The main problem I think you'll have, if over-spraying the entire frame, are all the nicks and dings. What you are now just touching up. If you go the complete over-spray route, and don't level those out first, you're going to see them no matter how many coats of paint you spray on. You've got to get the whole surface level first, then spray. Otherwise you're going to sanding every coat down to the original level of paint, until the divots are filled. A waste of effort, paint, and time.

Fill the chips and divots. Sand them down level with the original paint. It may take several fills. Then spray.

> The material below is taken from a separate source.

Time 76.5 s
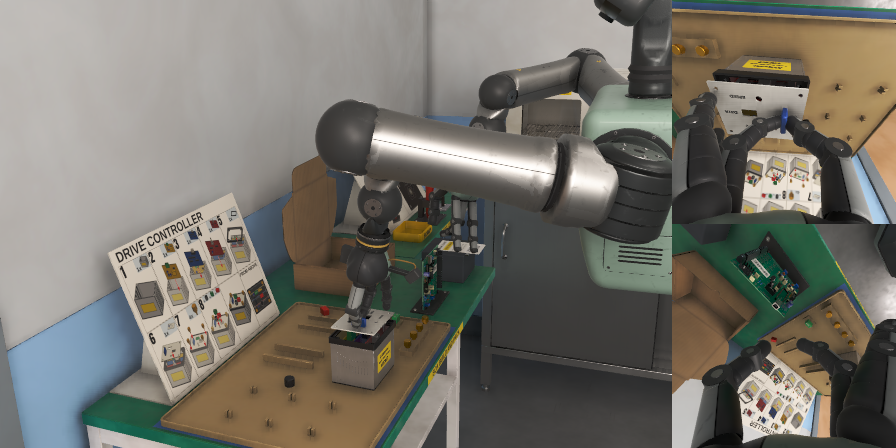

As far as airbrushes go, if you just want to try one for touch ups, I'd recommend as good a brush as you can afford. Like everything else, you get what you pay for. But good ones can be expensive and if you don't plan on doing a lot of this, it's hardly worth it. I own an Iwata, and it's a fantastic tool. But probably over-kill for what you're doing.

For full frame, it's hard to beat those detail guns. I own several conventional spray guns, including a detail gun, but if I were going to buy one now, I'd go for a LVLP (low volume low pressure) spray gun. Can be run on a relatively small compressor. Or, High Volume Low Pressure, if you have a compressor big enough to drive it. Which most homeowner compressors won't do. Not enough volume output. Beware of this difference if you are buying.